In a unique twist, the new study not only pulls together fascinating examples of the ‘lived experience’ of those seeking to place someone in residential care who can no longer be cared for at home, but it also develops the testimonies of participants into poems to help illustrate their stories.
“We wanted to do something that was both engaging and insightful and poetry struck us as a really good way to illustrate a lot of the frustrations and difficulties people face,” said Dr Tom Nutt, Chief Executive at Healthwatch Essex.
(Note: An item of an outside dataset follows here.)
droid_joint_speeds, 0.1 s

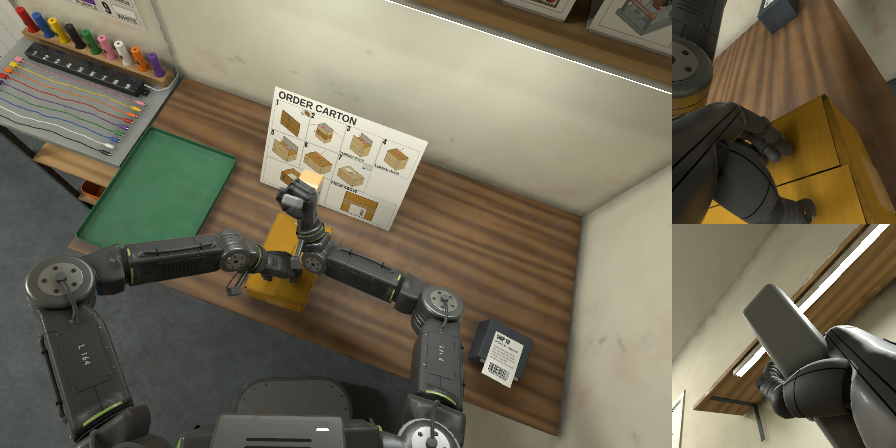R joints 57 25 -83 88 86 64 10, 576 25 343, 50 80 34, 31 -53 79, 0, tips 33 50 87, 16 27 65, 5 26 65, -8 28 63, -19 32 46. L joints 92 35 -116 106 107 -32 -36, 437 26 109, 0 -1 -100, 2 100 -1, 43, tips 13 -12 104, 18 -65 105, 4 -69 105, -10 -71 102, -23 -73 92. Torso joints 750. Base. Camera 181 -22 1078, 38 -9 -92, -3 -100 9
“We were particularly interested to understand both the practical and emotional challenges our participants faced, so we used innovative auto/biographical methods. By transcribing interviews with the participants and highlighting each use of the first person ‘I’ and associated verb or seemingly important accompanying text, we produced the poems.
“The same method was used to identify the ‘he’ and ‘she’ sentences so that the interviewee’s perspectives of their relative’s experiences are also highlighted. The resulting poems are very effective and really give a voice to how people felt and were impacted by the experiences they went through.”
The poems have been compiled into a separate collection to sit alongside the main report. The study involved speaking to a range of people, from those looking for somewhere for their elderly parent coping with dementia, to others whose parent was living with multiple conditions and needing end of life care.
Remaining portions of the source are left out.